Decision: SIP is native Rust inside flowcat; FreeSWITCH is removed. Flowcat speaks SIP/RTP directly, so it's a single-binary native voice runtime — one project, no separate softswitch. (Supersedes the earlier FreeSWITCH gateway approach described in DESIGN.md.)

1. The transport seam (do this first — everything depends on it)

Generalize the pipeline so it doesn't care whether audio arrived as carrier WS frames or RTP. New in flowcat-core (transport/mod.rs):

#![allow(unused)]
fn main() {
#[async_trait]
pub trait MediaTransport: Send {
    /// Next inbound event: the call started, a chunk of caller audio (at
    /// `carrier_rate`), or the call ended. `None` = transport closed.
    async fn recv(&mut self) -> Option<MediaIn>;
    /// Play bot audio (at `carrier_rate`) to the caller.
    async fn send_audio(&mut self, chunk: AudioChunk) -> Result<(), FlowcatError>;
    /// Barge-in: flush any buffered playback.

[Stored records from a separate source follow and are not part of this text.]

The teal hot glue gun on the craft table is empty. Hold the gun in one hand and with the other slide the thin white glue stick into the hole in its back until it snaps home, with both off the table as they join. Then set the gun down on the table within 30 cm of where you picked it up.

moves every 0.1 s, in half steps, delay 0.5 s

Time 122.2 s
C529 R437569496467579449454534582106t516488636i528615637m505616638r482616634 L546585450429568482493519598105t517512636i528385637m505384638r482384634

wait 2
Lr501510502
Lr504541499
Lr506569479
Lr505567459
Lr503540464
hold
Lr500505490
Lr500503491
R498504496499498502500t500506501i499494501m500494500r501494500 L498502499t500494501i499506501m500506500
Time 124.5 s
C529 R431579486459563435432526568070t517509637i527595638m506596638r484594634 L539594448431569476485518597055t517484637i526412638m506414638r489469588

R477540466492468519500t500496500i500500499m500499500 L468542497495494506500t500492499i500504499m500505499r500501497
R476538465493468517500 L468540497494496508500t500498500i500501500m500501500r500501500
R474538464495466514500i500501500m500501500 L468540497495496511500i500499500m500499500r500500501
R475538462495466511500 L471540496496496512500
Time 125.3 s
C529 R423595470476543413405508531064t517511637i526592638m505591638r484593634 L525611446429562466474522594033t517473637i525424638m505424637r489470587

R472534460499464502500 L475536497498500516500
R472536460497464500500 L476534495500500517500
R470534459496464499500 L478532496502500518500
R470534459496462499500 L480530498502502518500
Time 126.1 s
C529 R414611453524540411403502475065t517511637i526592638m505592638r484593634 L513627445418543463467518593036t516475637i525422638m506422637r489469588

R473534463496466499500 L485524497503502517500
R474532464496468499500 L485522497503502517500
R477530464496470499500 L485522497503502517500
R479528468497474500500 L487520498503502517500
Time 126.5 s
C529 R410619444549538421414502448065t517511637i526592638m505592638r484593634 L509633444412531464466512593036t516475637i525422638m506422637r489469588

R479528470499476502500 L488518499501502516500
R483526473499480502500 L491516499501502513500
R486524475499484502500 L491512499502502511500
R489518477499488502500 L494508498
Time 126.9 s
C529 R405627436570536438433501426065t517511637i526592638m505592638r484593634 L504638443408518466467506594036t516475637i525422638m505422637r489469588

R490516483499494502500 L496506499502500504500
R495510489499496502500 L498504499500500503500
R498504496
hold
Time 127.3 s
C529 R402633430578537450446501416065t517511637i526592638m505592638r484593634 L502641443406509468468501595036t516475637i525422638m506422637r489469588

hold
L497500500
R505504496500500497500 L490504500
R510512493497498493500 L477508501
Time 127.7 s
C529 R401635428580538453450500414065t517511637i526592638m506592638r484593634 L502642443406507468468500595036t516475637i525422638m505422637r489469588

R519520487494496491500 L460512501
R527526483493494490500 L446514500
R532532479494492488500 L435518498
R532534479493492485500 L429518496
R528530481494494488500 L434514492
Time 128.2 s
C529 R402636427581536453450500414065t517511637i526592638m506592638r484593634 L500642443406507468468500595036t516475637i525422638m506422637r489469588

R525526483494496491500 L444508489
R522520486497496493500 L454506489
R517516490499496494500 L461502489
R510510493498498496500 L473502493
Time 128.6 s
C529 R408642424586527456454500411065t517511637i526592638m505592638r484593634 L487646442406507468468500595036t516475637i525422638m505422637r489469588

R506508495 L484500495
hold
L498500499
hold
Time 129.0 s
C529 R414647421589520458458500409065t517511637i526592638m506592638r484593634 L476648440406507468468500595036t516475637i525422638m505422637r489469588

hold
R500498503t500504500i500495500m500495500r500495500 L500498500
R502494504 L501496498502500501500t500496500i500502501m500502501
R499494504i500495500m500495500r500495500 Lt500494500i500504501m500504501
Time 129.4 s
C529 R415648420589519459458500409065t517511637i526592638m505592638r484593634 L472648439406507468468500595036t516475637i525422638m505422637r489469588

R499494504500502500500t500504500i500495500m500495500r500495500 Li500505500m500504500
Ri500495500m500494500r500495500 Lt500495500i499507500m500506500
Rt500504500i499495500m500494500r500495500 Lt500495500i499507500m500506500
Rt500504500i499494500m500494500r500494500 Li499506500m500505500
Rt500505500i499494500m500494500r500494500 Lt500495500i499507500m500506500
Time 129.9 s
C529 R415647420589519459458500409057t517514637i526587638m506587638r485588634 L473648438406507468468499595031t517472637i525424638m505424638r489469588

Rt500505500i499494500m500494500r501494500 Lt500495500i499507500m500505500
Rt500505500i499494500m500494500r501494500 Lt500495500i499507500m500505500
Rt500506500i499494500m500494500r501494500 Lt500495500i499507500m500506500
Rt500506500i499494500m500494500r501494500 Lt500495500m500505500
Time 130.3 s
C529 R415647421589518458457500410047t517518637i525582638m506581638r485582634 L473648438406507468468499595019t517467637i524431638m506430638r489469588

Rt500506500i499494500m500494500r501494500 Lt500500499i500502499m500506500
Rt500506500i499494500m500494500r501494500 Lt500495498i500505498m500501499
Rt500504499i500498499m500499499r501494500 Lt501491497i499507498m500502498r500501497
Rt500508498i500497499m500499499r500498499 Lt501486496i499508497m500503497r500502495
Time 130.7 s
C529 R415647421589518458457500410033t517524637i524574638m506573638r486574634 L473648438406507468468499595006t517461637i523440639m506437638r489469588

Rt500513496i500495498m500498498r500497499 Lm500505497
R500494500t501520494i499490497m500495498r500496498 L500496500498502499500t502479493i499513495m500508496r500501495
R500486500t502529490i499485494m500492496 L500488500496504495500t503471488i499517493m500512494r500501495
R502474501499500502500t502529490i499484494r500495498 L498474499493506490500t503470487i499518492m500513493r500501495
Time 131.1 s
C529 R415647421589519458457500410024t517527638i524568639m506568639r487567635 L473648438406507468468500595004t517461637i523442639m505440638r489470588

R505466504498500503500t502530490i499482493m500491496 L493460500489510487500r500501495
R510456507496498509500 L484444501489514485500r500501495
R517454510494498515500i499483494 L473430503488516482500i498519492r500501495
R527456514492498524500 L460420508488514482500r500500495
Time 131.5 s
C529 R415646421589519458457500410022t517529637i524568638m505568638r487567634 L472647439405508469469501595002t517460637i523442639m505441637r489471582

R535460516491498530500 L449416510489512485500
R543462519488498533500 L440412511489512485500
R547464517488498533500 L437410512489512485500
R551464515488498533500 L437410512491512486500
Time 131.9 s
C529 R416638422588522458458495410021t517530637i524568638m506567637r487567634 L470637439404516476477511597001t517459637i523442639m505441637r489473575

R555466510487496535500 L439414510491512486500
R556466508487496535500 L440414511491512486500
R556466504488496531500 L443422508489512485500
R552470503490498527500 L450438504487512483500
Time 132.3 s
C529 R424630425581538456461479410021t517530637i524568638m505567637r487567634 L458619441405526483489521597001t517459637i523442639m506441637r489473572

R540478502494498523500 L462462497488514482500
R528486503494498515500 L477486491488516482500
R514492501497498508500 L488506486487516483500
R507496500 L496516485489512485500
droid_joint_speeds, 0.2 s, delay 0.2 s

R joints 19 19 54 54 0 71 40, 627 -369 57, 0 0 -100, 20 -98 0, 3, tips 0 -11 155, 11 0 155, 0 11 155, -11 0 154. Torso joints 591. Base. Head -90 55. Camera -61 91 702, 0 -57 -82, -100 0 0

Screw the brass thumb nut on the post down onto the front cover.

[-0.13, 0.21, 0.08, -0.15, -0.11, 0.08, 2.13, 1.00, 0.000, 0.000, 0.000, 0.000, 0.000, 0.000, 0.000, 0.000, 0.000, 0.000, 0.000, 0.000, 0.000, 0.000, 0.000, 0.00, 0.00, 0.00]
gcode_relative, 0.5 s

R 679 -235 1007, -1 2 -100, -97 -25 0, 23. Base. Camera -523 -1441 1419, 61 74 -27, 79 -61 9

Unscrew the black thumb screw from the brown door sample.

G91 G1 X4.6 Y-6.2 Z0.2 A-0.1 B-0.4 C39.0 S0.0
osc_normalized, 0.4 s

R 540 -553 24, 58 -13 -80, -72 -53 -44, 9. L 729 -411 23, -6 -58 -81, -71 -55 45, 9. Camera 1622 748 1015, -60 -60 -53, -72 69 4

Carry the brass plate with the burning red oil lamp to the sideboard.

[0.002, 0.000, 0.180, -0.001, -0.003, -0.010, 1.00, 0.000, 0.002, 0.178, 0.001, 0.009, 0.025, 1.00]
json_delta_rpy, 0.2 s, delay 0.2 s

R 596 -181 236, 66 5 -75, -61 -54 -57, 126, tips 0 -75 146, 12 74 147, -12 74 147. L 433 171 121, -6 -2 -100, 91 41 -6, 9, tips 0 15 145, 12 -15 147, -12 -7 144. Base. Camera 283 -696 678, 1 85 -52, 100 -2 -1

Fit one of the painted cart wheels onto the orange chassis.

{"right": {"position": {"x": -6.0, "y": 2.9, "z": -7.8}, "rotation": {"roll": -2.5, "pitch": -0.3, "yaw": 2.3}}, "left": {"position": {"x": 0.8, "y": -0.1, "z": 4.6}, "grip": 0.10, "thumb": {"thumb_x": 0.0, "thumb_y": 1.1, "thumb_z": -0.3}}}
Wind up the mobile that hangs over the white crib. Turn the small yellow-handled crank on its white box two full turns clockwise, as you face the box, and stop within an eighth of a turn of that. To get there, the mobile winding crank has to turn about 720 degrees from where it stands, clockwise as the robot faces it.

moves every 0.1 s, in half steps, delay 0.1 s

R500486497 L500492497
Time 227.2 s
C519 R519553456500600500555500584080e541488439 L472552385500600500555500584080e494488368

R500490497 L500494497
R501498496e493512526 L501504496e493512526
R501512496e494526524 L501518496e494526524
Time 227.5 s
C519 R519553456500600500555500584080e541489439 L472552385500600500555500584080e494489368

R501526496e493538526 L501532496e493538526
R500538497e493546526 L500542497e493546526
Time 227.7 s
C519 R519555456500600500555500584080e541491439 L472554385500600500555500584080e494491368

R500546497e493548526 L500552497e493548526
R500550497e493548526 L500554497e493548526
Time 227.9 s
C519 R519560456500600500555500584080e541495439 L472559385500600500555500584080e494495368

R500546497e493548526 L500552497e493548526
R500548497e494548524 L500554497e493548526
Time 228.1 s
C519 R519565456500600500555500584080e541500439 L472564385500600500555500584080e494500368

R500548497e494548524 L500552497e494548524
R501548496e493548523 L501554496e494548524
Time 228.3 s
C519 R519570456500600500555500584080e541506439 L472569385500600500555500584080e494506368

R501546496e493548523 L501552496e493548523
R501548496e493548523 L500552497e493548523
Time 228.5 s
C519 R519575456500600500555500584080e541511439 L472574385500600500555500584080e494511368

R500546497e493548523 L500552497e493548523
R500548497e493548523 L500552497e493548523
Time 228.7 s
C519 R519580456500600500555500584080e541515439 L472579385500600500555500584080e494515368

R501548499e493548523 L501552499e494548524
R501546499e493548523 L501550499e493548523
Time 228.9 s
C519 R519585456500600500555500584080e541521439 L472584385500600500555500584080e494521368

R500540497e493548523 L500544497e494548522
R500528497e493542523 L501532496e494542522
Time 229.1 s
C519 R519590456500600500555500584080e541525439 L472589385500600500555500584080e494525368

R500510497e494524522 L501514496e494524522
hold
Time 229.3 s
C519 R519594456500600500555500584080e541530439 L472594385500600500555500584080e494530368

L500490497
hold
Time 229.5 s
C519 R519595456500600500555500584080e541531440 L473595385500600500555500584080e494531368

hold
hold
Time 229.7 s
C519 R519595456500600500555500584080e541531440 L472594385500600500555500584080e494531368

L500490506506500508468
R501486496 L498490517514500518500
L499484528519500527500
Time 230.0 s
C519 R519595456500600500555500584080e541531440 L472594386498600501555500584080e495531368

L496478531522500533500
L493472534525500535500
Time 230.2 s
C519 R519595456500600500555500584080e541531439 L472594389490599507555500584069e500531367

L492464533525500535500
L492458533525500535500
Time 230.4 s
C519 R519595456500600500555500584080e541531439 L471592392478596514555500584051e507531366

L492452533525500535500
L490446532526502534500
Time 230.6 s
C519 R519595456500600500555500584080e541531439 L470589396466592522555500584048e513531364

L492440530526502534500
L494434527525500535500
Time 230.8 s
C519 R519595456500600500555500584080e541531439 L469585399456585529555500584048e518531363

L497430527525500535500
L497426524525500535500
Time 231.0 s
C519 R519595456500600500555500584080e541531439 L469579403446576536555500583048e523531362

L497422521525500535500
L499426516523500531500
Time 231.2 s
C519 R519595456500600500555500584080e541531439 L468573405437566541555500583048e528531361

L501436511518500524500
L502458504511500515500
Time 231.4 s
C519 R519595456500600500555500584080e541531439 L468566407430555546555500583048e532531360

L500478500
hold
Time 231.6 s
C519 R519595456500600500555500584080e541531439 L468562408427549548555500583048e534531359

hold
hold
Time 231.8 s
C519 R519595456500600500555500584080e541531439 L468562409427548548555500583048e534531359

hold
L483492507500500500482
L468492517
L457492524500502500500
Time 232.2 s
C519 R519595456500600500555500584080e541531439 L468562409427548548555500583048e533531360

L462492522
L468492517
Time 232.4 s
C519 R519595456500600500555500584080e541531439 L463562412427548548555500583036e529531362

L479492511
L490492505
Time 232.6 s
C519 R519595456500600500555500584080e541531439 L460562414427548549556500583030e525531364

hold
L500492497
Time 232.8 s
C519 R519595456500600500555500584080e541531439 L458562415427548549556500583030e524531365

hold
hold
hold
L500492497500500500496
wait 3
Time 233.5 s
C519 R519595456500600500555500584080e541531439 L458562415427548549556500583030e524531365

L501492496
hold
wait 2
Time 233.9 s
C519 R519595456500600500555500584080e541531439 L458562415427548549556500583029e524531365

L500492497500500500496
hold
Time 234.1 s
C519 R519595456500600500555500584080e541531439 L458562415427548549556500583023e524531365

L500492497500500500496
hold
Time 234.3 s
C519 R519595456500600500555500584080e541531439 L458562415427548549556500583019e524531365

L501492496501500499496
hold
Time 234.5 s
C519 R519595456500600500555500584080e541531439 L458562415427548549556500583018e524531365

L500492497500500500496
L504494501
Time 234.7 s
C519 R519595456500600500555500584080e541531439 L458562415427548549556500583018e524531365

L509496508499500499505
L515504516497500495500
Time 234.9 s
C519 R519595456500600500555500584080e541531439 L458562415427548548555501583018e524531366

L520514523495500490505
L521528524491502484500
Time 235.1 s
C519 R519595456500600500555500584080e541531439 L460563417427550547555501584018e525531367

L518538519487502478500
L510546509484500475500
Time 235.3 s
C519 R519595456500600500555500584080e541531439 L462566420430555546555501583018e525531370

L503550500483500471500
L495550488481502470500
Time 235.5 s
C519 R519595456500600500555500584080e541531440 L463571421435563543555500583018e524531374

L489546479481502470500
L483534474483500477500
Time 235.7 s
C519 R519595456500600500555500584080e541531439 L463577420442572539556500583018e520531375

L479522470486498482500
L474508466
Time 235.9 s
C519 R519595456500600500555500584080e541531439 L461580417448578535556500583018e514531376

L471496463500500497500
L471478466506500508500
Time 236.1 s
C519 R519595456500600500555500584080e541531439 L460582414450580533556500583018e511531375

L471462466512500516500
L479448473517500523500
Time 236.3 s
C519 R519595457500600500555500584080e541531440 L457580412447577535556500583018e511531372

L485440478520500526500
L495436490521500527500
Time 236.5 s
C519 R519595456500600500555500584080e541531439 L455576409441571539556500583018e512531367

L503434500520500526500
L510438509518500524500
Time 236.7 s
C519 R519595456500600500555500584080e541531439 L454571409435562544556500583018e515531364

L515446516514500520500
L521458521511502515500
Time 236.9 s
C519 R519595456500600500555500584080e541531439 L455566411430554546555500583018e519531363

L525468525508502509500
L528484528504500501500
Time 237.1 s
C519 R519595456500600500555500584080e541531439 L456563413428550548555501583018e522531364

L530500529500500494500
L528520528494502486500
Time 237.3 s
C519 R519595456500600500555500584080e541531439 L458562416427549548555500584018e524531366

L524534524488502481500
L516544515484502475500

No-op where unsupported.
    async fn send_clear(&mut self) -> Result<(), FlowcatError>;
    fn carrier_rate(&self) -> u32; // 8000 for telephony G.711
}

pub enum MediaIn {
    StreamStart { call_id: String },
    Audio(AudioChunk),  // at carrier_rate
    Stop,
}
}
  • Call becomes Call<Tr: MediaTransport, R: RealtimeLlm, B: AgentBrain, S: SessionSource> (4 params, was 5). The loop: tr.recv()MediaIn::{StreamStart, Audio, Stop}; realtime AudioOut → resample → tr.send_audio; Interruptedtr.send_clear. The resampler, recorder, transcript, brain/tool handling, finalize are UNCHANGED.
  • WS path preserved via an adapter: WsCarrierTransport<So: MediaSocket, Se: MediaSerializer> impls MediaTransportrecv() loops socket.recv()serializer.on_message until a non-Ignore SerIn, maps to MediaIn; send_audio/send_clear go through serializer.encode_audio/encode_clearsocket.send_*; carrier_rate = serializer's. The embedder builds WsCarrierTransport::new(AxumWsSocket, PlivoSerializer) for Plivo.
  • Keep MediaSocket/MediaSerializer/PlivoSerializer (used by the adapter). The gateway serializer + GatewayEncoding are removed (no more gateway).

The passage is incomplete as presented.